There are several approaches that we can leverage to create a canonical model:
(1) Design a continually-evolving superset of data items
(2) Create a set of base documents and add supplements to handle unique cases
(3) Repurpose an industry standard such as EDI for internal integration
So, which is best? Actually, all three methods have been implemented successfully over the years. The interesting observation is that there is no “silver-bullet” that stands out as the clear “best practice”. Whichever method we choose depends on our implementation requirements.

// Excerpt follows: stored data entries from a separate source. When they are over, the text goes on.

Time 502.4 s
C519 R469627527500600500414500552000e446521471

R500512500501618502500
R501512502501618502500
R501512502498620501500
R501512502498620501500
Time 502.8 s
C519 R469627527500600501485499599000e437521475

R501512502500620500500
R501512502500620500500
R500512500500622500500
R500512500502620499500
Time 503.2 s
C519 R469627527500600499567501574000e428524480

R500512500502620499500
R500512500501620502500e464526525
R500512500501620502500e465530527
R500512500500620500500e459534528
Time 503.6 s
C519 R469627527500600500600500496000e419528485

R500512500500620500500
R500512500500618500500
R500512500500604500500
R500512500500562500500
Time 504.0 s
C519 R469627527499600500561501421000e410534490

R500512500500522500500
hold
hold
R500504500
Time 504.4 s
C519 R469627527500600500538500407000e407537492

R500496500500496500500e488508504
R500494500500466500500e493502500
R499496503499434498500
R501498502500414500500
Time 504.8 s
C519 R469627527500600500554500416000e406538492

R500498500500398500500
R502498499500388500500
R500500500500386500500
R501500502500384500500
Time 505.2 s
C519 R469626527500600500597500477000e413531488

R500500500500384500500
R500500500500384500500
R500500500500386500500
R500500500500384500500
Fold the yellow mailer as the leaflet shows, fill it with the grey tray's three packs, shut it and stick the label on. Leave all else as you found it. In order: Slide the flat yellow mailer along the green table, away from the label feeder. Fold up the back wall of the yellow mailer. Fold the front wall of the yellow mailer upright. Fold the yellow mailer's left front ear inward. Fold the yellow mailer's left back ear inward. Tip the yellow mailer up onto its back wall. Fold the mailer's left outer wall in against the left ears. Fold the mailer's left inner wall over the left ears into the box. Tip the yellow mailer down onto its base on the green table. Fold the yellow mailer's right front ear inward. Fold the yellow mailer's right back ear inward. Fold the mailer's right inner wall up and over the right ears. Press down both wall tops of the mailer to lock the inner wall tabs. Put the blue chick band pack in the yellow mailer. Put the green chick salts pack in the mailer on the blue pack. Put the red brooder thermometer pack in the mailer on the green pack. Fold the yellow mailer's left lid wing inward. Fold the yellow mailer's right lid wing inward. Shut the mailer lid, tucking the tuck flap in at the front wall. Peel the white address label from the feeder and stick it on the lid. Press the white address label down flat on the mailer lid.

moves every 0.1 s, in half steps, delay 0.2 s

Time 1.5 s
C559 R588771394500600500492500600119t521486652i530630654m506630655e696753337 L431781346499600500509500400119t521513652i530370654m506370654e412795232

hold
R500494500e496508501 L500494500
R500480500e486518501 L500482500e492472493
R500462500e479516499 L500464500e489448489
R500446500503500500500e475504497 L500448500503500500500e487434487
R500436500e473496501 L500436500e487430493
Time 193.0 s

For the superset option (1), we need to be able to design data sets that encompass a union of all use cases. This results in record formats that contain a large number of columns and, in most cases, quite a few empty fields for each record at any given time. The extra fields could increase transport time and memory requirements during processing. Another negative impact is that periodic changes to the canonical schema can disable integrations that are based on them.
To mitigate the “dead space” in the records, the base document approach (2) works nicely, allowing the base document to be sufficiently populated and supplements “joined” for connection-specific data extensions. This is an efficient design but adds a layer of complexity in that the supplement records are “linked”.
The third option is to leverage the “groupthink” that created industry standards such as EDI (X12 or EDIFACT) and map to/from those formats (3). Generally, this approach accommodates all of the data needed and provides a well-documented framework for most integration needs.
Up to this point, I have been touting the value of canonical models and while they are a good practice, the right tooling can level the playing field for point-to-point integrations. Consider a schema-based migration tool that provides a mechanism to convert integration maps from an old source/target schema to an updated version. Converting integration maps is reduced to “mapping” between the old and new schemas. The actual data maps can be mechanically updated in a predictable and reliable fashion. This approach could change our perspective of how we look at integration design and choose the option that truly works best for our needs.
The canonical approach is dictionary-mediated mapping in which the mediation occurs at runtime, and the schema-based migration approach is dictionary-mediated mapping with the mediation occurring at design-time. They are equally flexible approaches, but the latter requires fewer maps and transformations, so both implementation time and execution time can be faster.
To facilitate integration, take a step back and think about how data moves into, within and out of your enterprise landscape. Remember, the only true constant is change…so design your systems to accommodate and embrace change. The small upfront investment in time will pay big dividends when change comes knocking on your door…typically in the form of customer requests.